允许从int A::*到int B::*的转换，这不是问题.问题在于模板参数推导，您可以看到是否尝试了以下程序，该程序为B::foo提供模板参数<int>并进行编译，以及一个非成员函数foo2产生与以前做过.

A conversion from int A::* to int B::* is allowed, and that's not the problem. The problem is in template argument deduction, as you can see if you try the following program which supplies a template argument <int> for B::foo and compiles, and a non-member function foo2 which produces the same error as B::foo did before.

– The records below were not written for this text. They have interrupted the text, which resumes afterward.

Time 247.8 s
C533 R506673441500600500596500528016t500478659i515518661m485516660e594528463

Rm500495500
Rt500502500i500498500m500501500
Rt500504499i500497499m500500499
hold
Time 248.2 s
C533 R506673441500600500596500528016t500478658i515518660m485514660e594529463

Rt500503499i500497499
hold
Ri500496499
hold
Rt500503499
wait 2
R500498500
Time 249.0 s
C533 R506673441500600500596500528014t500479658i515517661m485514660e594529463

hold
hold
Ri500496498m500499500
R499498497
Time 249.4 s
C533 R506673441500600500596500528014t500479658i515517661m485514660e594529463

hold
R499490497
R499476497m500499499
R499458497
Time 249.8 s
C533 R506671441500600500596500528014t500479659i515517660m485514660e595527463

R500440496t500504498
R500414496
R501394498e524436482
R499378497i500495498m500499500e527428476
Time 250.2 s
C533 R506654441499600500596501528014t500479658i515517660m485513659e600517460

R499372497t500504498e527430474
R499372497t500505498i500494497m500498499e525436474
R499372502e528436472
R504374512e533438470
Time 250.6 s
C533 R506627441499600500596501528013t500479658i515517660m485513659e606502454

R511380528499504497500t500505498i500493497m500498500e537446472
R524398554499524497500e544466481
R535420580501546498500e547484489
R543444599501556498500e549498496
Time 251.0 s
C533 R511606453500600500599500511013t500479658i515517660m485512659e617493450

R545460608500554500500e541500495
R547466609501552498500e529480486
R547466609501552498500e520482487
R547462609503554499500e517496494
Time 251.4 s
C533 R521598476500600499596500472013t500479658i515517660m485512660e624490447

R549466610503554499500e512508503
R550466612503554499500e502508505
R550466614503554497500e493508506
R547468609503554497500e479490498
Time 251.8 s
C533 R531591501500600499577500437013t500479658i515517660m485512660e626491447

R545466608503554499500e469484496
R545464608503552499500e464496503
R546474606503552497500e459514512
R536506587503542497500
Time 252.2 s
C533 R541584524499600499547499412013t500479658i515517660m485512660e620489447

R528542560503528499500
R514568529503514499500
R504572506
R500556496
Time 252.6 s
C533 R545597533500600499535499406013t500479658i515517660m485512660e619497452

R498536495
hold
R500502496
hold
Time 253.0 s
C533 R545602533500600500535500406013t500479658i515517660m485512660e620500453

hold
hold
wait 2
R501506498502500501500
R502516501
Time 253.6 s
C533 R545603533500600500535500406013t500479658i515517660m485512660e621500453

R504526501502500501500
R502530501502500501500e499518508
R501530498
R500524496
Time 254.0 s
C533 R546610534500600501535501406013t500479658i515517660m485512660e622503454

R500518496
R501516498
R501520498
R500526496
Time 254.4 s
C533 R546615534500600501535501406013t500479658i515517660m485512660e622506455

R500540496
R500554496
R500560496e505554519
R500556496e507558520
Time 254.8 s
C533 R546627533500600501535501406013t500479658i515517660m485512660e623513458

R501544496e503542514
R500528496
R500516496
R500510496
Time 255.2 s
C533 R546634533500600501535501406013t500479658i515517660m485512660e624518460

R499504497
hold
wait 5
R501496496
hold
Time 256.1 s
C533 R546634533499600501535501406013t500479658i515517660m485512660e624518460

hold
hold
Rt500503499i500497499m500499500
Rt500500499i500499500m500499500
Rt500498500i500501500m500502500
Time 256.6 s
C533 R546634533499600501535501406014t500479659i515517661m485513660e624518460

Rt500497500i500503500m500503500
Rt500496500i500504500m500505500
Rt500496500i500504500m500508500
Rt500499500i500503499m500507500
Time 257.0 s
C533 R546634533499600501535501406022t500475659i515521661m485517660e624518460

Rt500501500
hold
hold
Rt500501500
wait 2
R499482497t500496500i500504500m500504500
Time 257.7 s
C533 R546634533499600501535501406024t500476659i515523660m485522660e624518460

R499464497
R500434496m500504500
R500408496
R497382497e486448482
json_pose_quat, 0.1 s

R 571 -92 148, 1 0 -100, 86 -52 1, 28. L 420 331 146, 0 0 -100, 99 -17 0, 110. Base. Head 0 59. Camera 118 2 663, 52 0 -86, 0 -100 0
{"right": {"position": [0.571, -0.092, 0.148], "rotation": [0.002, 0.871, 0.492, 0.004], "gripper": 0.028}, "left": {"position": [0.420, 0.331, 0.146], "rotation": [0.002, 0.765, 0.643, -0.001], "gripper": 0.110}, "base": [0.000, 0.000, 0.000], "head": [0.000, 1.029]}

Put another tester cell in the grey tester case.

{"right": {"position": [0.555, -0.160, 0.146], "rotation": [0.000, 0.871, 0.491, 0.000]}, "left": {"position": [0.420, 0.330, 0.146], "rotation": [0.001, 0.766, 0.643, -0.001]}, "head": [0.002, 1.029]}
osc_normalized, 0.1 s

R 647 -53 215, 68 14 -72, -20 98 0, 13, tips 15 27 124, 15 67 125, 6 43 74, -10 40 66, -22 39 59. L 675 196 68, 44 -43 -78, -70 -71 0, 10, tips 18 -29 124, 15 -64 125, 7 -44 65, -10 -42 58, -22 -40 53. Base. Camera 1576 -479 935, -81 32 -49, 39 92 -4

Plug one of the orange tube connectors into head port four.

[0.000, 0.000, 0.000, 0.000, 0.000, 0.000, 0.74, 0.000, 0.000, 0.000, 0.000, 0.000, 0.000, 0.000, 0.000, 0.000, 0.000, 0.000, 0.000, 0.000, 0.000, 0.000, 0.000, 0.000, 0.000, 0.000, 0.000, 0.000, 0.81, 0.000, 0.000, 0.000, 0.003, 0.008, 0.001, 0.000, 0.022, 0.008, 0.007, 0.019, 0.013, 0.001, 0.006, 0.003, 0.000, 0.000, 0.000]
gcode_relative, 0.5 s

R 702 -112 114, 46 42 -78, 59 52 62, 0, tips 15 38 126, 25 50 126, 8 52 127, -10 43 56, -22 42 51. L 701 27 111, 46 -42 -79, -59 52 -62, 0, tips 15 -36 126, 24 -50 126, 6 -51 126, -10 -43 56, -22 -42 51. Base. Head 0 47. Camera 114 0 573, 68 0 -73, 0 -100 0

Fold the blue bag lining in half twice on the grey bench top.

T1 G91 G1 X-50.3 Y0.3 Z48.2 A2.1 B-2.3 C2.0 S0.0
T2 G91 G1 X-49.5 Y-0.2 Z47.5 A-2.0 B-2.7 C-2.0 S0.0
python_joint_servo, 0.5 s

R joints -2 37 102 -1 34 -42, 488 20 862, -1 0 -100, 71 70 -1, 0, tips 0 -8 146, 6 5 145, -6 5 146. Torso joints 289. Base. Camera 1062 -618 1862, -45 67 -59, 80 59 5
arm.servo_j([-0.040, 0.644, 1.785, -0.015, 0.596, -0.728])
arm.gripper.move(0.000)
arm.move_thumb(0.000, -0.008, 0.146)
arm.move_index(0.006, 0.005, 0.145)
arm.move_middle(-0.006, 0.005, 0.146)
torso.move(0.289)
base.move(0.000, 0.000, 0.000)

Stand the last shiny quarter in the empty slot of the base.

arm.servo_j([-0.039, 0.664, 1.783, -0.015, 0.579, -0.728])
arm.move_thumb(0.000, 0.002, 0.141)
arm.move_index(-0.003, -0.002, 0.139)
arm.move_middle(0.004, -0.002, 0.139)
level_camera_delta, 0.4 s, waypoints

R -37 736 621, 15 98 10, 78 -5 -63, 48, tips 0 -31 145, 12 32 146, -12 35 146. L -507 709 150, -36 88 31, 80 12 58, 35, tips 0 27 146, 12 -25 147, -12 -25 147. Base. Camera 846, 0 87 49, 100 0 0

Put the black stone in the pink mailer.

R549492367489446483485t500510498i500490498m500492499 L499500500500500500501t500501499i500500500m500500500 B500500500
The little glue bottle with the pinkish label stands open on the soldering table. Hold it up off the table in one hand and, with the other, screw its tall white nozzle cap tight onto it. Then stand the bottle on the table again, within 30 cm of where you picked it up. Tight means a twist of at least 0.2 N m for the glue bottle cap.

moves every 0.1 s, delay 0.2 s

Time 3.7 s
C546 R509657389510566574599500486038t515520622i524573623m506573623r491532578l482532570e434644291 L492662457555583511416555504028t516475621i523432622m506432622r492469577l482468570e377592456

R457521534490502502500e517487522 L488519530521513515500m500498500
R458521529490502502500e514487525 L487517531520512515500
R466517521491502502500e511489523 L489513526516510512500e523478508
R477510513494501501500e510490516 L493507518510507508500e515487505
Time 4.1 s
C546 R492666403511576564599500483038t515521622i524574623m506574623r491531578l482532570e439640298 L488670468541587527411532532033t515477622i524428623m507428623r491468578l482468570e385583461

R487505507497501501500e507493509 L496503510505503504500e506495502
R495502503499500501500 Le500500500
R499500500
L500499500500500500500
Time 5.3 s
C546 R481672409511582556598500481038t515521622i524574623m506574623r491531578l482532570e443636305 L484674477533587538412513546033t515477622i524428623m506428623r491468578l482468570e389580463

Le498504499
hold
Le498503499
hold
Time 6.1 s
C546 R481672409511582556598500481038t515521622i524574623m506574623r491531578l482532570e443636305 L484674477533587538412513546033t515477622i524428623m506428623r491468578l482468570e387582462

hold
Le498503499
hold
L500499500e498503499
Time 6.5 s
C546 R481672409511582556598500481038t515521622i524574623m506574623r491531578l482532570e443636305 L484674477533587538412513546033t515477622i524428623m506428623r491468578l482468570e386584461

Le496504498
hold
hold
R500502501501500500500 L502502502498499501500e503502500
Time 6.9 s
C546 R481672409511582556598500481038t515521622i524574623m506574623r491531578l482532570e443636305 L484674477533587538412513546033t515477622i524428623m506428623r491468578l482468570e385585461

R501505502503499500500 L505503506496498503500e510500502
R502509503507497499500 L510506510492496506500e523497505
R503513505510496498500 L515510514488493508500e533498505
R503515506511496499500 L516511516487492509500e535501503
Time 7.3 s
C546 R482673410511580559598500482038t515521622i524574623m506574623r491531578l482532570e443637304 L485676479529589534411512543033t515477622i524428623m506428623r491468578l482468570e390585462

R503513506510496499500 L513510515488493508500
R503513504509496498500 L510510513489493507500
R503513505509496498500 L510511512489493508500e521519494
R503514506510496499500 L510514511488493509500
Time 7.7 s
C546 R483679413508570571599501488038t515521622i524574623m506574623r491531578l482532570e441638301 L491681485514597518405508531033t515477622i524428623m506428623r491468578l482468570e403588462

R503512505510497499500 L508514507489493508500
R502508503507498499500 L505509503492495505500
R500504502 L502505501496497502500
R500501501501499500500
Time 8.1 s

struct A { int x; }; struct B : public A { }; template <typename T> class Bar { public: template<typename M> void foo(M T::*p); }; template<typename M> void foo2(M B::*p); int main(int, char*[]) { Bar<B> bbar; bbar.foo<int>(&B::x); foo2(&B::x); // error, but foo2<int>(&B::x) would work. return 0; }

我认为编译器应自行推断出模板参数<int>的情况并未涵盖这种情况. 14.8.2.1p3:

I think this situation is not covered by the cases where the compiler is supposed to deduce the template argument <int> on its own. 14.8.2.1p3:

通常，推论过程会尝试查找将使推论的A与A相同的模板参数值(在如上所述对类型A进行转换之后).但是，在三种情况下可能会有所不同:

In general, the deduction process attempts to find template argument values that will make the deduced A identical to A (after the type A is transformed as described above). However, there are three cases that allow a difference:

• 如果原始P是引用类型，则推导的A(即引用所引用的类型)可以比A更具有cv限定性.
• A可以是可以通过限定转换(conv.qual)转换为推导的A的另一种指针或指向成员类型的指针.
• 如果P是一个类，并且P具有形式template-id，则A可以是推导的A的派生类.同样，如果P是指向形式template-id的类的指针，则A可以是指向由推导的A指向的派生类的指针.

此处"P"是模板函数的参数类型:M B::*p，其中要确定模板类型参数M. "A"是实际参数的类型:int A::*. P和A当然不是引用或类，并且我们需要进行指针到成员转换的类型不是限定转换(仅描述const/volatile操作，例如X*到const X*或int X::*到const int X::*).

Here "P" is the template function's argument type: M B::*p, where template type parameter M is to be determined. "A" is the type of the actual argument: int A::*. P and A are certainly not a reference or a class, and the sort of pointer-to-member conversion we would need for this to work is not a qualification conversion (which describes only const/volatile manipulations like X* to const X* or int X::* to const int X::*).

因此无法推导出template参数，因此应在代码中添加<int>显式模板参数.

So the template argument cannot be deduced, and you should add the <int> explicit template parameter to your code.